Violence is any physical contact which is not performed in a loving, nurturing, or respectful way. Young children may need some physical contact on occasion to set safe boundaries for them. An example would be spanking a child to prevent them from repeatedly going out into a busy street. The difference between violence and boundary setting is clear. Is the child being spanked out of love and concern for their well being? Or are they being spanked as a way for the addict parent to vent (expel) angry, scared, or frustrated feelings? If it is the latter, the contact is violence. In this way the child is being used like a drug as a way to help the addict feel to better.

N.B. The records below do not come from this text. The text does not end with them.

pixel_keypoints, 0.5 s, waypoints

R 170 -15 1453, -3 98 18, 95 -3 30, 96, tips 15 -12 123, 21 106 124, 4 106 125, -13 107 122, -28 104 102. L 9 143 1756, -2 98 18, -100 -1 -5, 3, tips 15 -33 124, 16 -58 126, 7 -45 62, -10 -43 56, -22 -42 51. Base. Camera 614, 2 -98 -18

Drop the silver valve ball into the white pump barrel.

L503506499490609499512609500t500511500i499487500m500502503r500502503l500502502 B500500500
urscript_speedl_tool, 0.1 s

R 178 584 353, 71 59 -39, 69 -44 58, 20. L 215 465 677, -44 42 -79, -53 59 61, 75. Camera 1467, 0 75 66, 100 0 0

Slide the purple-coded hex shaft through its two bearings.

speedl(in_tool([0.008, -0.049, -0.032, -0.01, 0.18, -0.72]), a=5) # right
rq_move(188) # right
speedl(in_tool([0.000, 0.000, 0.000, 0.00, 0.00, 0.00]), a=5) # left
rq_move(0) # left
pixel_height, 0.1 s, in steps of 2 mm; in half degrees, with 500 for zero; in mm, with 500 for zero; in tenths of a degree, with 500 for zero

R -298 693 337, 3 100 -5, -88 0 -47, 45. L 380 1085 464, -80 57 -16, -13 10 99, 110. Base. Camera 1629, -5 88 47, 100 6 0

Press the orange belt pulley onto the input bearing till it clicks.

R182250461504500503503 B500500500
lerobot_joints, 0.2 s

Violence includes "deprivation of basic needs" such as refusing the child access to:

  • Medical attention
  • Food
  • Clean water
  • Shelter
  • Clean air
  • A breath of air
  • Heat
  • A sense of safety (forcing the child into potentially life threatening conditions)
  • The right to flee as needed (restraining a child in lock-up areas, binding a child, trapping a child, etc)
  • The right to expel body wastes (urine, feces, vomit, etc)
  • The right to sanitation
  • The right to expel tears, vomit, fear, anger, etc (the right to cry, the right to vomit, etc)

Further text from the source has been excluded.